她換上乾淨的棉質睡衣,給自己煮了一碗泡麵,坐在客廳地板上慢慢吃。電視開著但沒在看,螢幕光影從她臉上閃過去一片藍一片白。
九點零三分,樓下傳來引擎熄火的聲音。
她筷子停在半空。
腳步聲上樓,一階一階,不快不慢,跟心跳同步。鑰匙插進鎖孔的金屬摩擦聲,門把轉開,他的身影填滿門框。
還是那件白襯衫,多了傍晚的風塵味,領口微皺。他關上門沒開燈,藉著電視螢幕的光走到她面前蹲下來,拿走她手裡的泡麵碗放在地上。
「想我了沒?」
她看著那張臉,幾小時前才在門口吻到鄰居圍觀的那張臉,現在又出現在客廳半明半暗的光線裡,眼底那點猩紅還沒褪乾淨。
「你白天不是走了——」
話沒講完就被他從地上撈起來,棉質睡褲連同內褲一起被扯到膝蓋彎。他用膝蓋頂開她大腿,手從襯衫下擺伸進去,指腹沿著肋骨的弧度往上走,經過胸罩鋼圈時頓了一下,然後直接推開。
「白天走是白天的事,」他把她按在沙發扶手上,皮質面料貼住她後背冰涼一片,「現在是現在。」
他進入的時候她哼了一聲,不是痛,是那種身體認出某個形狀的反應。陰道內壁那層層褶皺自動收攏,裹住陰莖每一處凹凸,連入珠的顆粒感都嵌進該嵌的位置。她尾椎那片櫻花瓣熱得像貼了塊暖寶寶,從骨頭縫裡往外發燙。
他這次不急,每一下都抽到幾乎全退再頂到底,龜頭撞上花芯的時候停一兩秒,讓她內壁自己去含那圈傘狀邊緣。
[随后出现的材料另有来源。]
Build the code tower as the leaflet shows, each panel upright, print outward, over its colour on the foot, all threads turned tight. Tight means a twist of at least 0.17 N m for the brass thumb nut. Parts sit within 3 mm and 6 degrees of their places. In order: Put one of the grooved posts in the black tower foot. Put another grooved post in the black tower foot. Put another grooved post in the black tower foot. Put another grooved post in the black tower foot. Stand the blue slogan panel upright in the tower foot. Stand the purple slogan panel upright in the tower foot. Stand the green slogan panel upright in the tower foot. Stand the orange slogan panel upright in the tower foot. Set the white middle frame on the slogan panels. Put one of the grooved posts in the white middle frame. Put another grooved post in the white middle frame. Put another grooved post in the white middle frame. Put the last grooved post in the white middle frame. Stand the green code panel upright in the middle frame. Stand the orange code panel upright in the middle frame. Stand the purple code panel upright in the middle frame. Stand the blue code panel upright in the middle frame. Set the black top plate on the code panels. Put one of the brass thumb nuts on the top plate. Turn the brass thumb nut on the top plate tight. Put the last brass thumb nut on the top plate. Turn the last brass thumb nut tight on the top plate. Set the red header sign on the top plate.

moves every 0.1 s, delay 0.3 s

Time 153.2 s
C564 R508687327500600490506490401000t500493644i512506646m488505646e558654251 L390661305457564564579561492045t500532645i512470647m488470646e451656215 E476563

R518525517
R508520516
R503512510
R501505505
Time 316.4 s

花芯一被頂開就吮,吮得他腰眼發麻,呼吸跟著亂。
「幾天沒操你就縮成這樣,」他掐著她臀肉的虎口力道剛好卡在瘀青與快感之間那條線上,「夾這麼緊是怕我跑?」
「沒——沒有——啊——」
她腿根開始抖,腳趾勾住他小腿,五根腳趾頭輪流蜷起又張開。沙發在她身下吱嘎響,泡麵碗裡的湯晃出來灑在地板上,沒人在乎。
他俯身咬她耳垂,舌尖沿著耳廓溝壑舔一圈,聲音壓成那副痞樣:「下午洗過澡了?身上聞起來不一樣。」
「洗、洗了——」
「為我洗的?」
她沒答,他停下不動,拔出來只剩龜頭卡在裡面。
「說。」
「……為你洗的。」
他挺回去,力道比剛才重一個檔次,撞得她整個人往沙發扶手滑上去,頭頂抵到扶手邊緣,脖子往後仰出一條弧線。他順勢低頭啃她喉嚨,牙齒輕輕銜住那截軟骨,感覺她吞嚥的動作從齒間傳上來。